算法学习——求割点与桥的tarjan算法 HDU4738

前天打周赛做到 HDU4738  绞尽脑汁都没想到用什么好的方法来解决这个问题   周赛结束之后跟Yasola和xcy讨论了一下居然用到  tarjan算法   exm???  tarjan不是用来求 lca的么???

回去怒补了一发才知道   tarjan原来是一系列是算法   根据我看到的博客原文  可以这么说   tarjan是个天才  他伟大的一生创造了无数的算法  统称 tarjan算法  其中有三个最有名的  求lca  求图的割点与桥 (还有一个啥来着    反正我最近一定要学一下   无奈看完之后就断电熄灯了   一直拖到昨晚才学


基本概念:

图论里的桥  即 连接两个子图唯一边   如果这条边被你砍了  整个图将被你一分为二

图论里的割点  同桥的理解   只是对象是一个结点  如果这个结点被你分开   那么整个图也将分裂


因为我也是刚学   hdu4738 的对象也是一张无向图  以下均以无向图进行讨论   有向图日后再说


在tarjan算法中  对于一张图  我以深搜为核心  并且每个节点只访问一次  那么最后深搜得到的图   会是什么??

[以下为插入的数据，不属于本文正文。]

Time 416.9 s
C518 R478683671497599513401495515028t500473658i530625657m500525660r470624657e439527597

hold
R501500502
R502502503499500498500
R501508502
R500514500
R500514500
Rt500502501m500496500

是一棵树!!  (这真是太奇妙了    我自认为对搜索有点信心   但是从来没有想过这样的应用

于是有如下定理:

在无向连通图G中

1.根结点为割点  当且仅当它有两个及以上的子结点

2.非根节点为割点   当且仅当 u 存在结点 v 及其所有后代都没有反向边可以返回 u 的祖先 (不包括 u


我们在深搜过程中每一个节点都有他的访问次序  我们定义一个  时间戳 dfn 来表示

另外我们还需要一个  定义一个  low 表示 该结点反向能达到的最小的  dfn   ( 初始都是 low=dfn

虽然我们深搜出一棵树   但是我们的研究对象还是原图   对于原图来说   每一个结点都会有若干条边 

如果在这时  我的结点 u 有一条到 v 的边  而且  low[v] <= dfn[u] 这就表示在 u 结点有一条边  可以返回到之前的结点 并形成一个环  那么显而易见 这根本不会是桥

相反  只要对每一个边访问   若  low[v] > dfn [u] 那么这条边即为 桥


大犇都是先理解割点再理解桥的   像我这种菜鸡只能从  割点的特殊情况桥 开始理解

对于割点的话道理 还是差不多   无非是一个 等号的问题

在判断桥中   如果 low[v]==dfn[u] 那么这意味着始末都是这个 u 结点的一个 环而已  (包括自环) 没什么影响  只要是环  那么必然不是桥

而对于割点   如果 low[v]==dfn[u] 那么v及其所有子结点都必须通过 u 结点来访问 u 的祖先  所以 u 仍然是割点


附带 HDU 4738

E - Caocao's Bridges
Time Limit:1000MS     Memory Limit:32768KB     64bit IO Format:%I64d & %I64u
Submit Status Practice HDU 4738

Description

Caocao was defeated by Zhuge Liang and Zhou Yu in the battle of Chibi. But he wouldn't give up. Caocao's army still was not good at water battles, so he came up with another idea. He built many islands in the Changjiang river, and based on those islands, Caocao's army could easily attack Zhou Yu's troop. Caocao also built bridges connecting islands. If all islands were connected by bridges, Caocao's army could be deployed very conveniently among those islands. Zhou Yu couldn't stand with that, so he wanted to destroy some Caocao's bridges so one or more islands would be seperated from other islands. But Zhou Yu had only one bomb which was left by Zhuge Liang, so he could only destroy one bridge. Zhou Yu must send someone carrying the bomb to destroy the bridge. There might be guards on bridges. The soldier number of the bombing team couldn't be less than the guard number of a bridge, or the mission would fail. Please figure out as least how many soldiers Zhou Yu have to sent to complete the island seperating mission.

Input

There are no more than 12 test cases. 

In each test case: 

The first line contains two integers, N and M, meaning that there are N islands and M bridges. All the islands are numbered from 1 to N. ( 2 <= N <= 1000, 0 < M <= N 2 ) 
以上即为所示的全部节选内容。